By ZHENG XIN | CHINA DAILY | Updated: 2026-05-30 06:31

High-power broadband equipment is deployed at a 3D intelligent full-waveform inversion data acquisition site of China National Petroleum Corp. CHINA DAILY

China is stepping up efforts to integrate artificial intelligence into its energy sector, leveraging cutting-edge technology to drive industrial modernization, boost operational efficiency, and secure its energy future, according to industry reports and corporate milestones.

According to an action plan recently issued by the National Energy Administration, by 2030, the clean energy supply capacity for AI computing power infrastructure in China will be significantly increased, while the application of AI in the energy sector will also be considerably improved.

It also seeks to open up high-value application scenarios for AI in the energy sector, unlock the value of energy data, and strengthen AI model innovation within the energy field, it said.

According to the NEA, in 2025, China established 42 massive-scale intelligent computing clusters, pushing the total electricity consumption of national computing centers to 170 billion kilowatt-hours.

Globally, data center power consumption is projected to nearly double by 2030 compared to 2025, highlighting the urgent need for AI-driven optimization.

While this surging electricity demand presents a formidable grid challenge, China's robust energy infrastructure and rapid expansion of renewable capacity position the country uniquely to convert this power challenge into a global competitive advantage in the AI race, said Lin Boqiang, head of the China Institute for Studies in Energy Policy at Xiamen University.

"The interplay of AI and the energy sector has moved from one-way support to deep integration, becoming the core pathway for cultivating new quality productive forces and building an energy powerhouse," he said.

According to the NEA, to manage this surging demand and streamline complex industrial operations, the domestic energy sector has successfully rolled out dozens of industry-specific large AI models.

These advanced platforms cover a wide spectrum of fields, including power grids, renewables, thermal and nuclear power, coal, as well as oil and gas, it said.

Exemplifying this trend, China National Petroleum Corp announced a major breakthrough on Thursday with the latest iteration of its "Kunlun" large model.

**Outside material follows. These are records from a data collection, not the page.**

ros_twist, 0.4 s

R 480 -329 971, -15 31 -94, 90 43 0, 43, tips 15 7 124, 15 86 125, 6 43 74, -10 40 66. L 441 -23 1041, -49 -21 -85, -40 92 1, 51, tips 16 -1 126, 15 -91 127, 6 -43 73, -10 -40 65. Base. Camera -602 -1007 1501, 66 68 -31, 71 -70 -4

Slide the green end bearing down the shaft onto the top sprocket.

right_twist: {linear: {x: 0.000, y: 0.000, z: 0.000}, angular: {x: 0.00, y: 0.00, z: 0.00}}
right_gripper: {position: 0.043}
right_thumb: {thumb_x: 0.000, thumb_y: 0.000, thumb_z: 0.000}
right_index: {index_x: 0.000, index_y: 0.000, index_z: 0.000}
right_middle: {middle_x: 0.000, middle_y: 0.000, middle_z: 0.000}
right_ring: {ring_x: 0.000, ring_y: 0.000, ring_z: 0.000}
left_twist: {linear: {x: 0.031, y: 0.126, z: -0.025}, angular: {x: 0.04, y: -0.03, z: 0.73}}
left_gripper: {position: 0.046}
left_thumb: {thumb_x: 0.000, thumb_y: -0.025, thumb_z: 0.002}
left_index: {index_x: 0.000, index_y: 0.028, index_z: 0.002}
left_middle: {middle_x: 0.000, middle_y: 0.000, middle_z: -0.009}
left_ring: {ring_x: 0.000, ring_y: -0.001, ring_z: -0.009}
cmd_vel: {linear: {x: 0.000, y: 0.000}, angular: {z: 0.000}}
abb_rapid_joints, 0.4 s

The upgraded platform marks a crucial leap from passive question-answering to "active intelligence," allowing the AI to autonomously plan, dispatch tools, analyze data, and execute tasks across the production line.

As the first large model in the domestic energy and chemical industry to achieve large-scale, full-chain application, Kunlun is now deployed across 152 scenarios.

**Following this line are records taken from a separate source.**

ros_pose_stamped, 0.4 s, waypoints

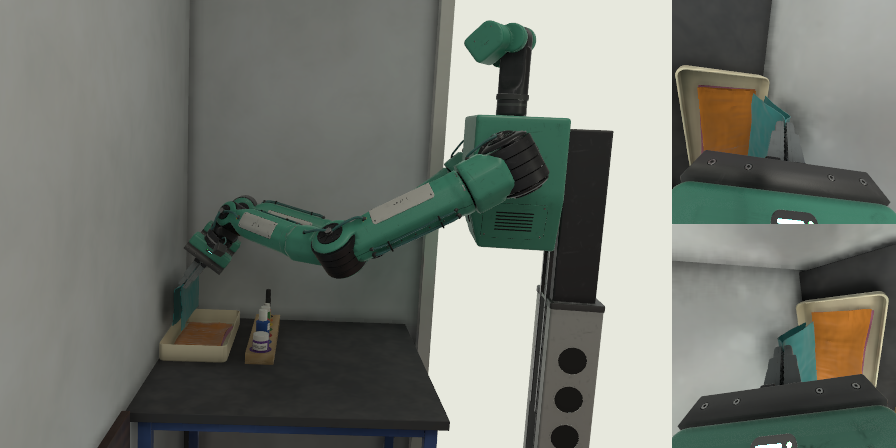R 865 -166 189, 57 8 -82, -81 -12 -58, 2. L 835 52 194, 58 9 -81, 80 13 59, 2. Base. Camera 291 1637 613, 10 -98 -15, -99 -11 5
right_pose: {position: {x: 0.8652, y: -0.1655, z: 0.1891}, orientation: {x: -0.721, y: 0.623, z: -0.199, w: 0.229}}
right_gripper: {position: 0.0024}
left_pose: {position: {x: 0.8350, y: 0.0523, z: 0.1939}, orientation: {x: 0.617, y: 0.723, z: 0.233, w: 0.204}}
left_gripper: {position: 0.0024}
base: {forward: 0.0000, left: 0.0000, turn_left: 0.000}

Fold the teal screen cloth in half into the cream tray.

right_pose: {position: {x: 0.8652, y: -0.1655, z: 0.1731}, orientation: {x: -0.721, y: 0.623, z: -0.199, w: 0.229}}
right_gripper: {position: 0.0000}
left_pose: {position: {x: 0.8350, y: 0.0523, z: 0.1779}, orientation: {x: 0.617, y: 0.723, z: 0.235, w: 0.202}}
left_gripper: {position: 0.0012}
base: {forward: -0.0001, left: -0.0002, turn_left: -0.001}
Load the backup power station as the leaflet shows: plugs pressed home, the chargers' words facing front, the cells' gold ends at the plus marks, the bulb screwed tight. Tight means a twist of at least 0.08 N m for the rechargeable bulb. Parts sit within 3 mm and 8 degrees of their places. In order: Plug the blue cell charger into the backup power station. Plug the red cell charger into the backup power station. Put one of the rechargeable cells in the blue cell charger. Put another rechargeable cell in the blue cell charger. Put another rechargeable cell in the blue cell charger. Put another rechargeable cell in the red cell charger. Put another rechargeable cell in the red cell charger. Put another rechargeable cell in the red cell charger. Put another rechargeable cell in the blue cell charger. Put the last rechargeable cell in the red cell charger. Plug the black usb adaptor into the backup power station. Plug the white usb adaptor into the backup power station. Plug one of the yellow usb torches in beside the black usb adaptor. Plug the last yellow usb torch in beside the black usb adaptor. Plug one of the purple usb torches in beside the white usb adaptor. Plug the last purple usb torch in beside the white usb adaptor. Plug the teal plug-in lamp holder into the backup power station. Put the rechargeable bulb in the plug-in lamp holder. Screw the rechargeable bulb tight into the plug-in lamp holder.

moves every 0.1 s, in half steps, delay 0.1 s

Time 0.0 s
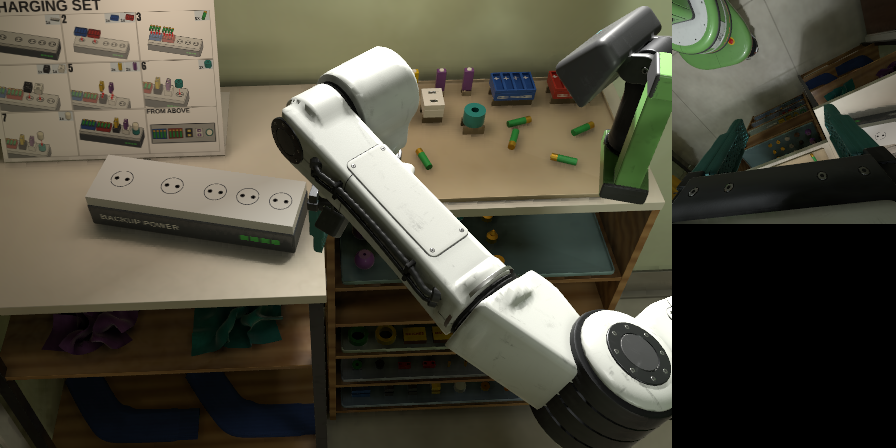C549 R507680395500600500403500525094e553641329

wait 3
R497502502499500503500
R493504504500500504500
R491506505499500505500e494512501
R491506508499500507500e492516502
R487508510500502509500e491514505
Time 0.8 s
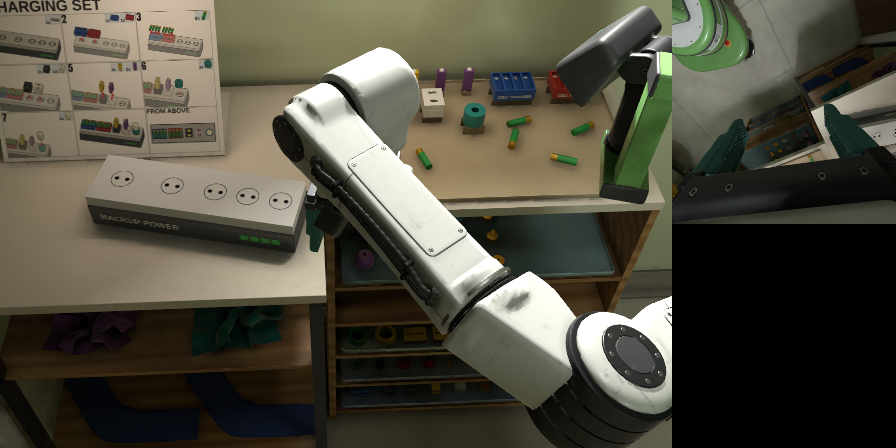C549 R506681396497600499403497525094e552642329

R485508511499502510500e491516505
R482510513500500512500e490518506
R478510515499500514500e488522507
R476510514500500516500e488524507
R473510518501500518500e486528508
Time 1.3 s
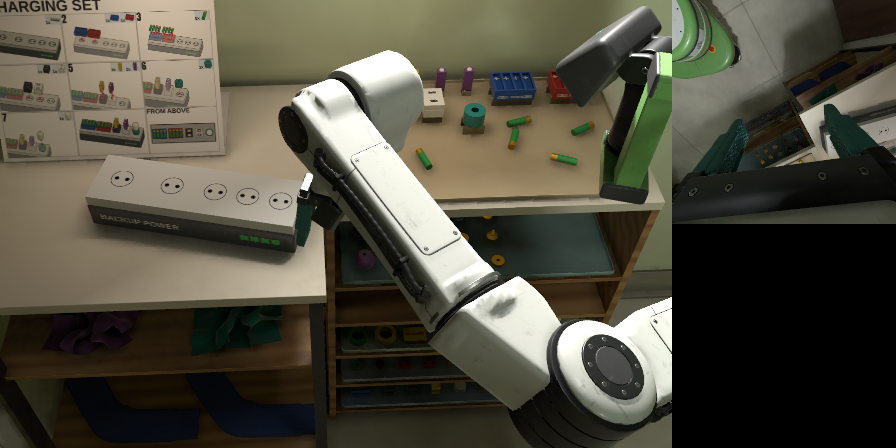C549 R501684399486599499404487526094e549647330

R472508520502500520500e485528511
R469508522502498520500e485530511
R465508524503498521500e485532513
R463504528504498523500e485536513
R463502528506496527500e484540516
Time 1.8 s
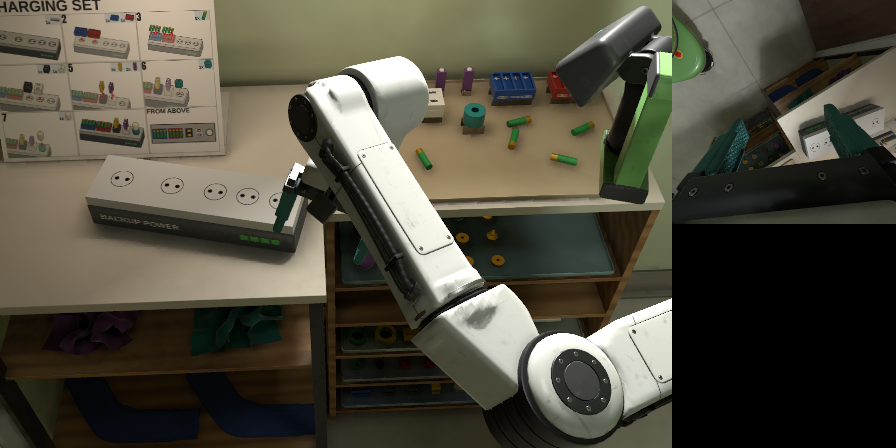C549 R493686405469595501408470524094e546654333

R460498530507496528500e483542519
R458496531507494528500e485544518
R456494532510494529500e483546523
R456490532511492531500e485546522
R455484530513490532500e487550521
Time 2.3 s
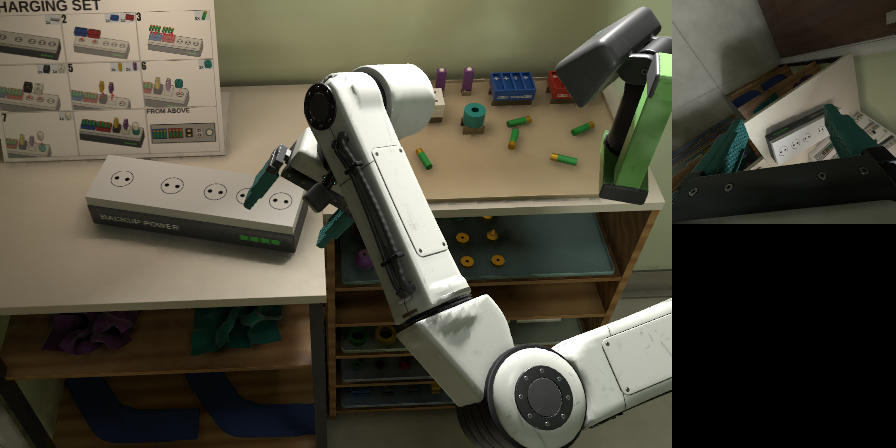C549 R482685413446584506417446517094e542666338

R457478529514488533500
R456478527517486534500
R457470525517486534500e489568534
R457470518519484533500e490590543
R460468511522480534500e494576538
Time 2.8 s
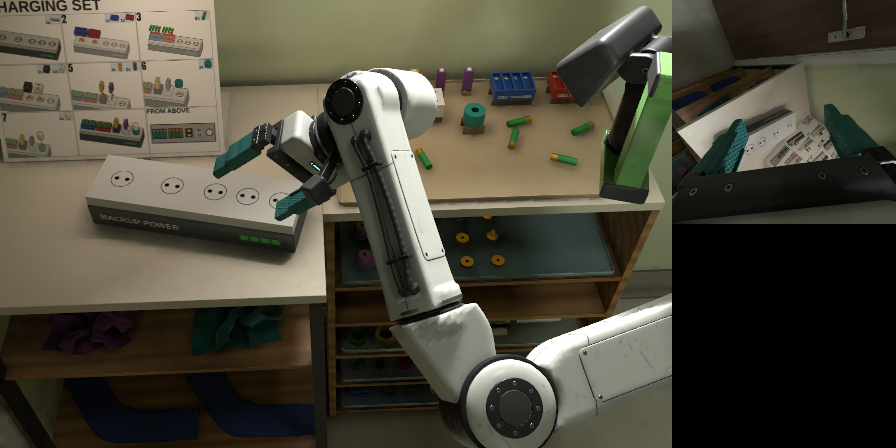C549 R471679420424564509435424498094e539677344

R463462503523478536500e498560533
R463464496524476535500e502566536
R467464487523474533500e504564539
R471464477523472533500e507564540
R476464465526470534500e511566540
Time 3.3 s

The practical impact is already reshaping traditional operations. In addition to slashing the processing cycle for three-dimensional acoustic wave inversion from 20 days to just three, cutting costs by over 30 percent, the model also boasts a drilling risk warning system with an accuracy rate exceeding 85 percent, issuing over 300 early warnings in the past six months to prevent accidents, it said.

Such breakthroughs underscore a broader transformation across China's industrial landscape, said Lin.

By shifting from traditional manual oversight to active, AI-driven management, the country's energy sector is building a more resilient, efficient, and secure foundation to power its digital future, he said.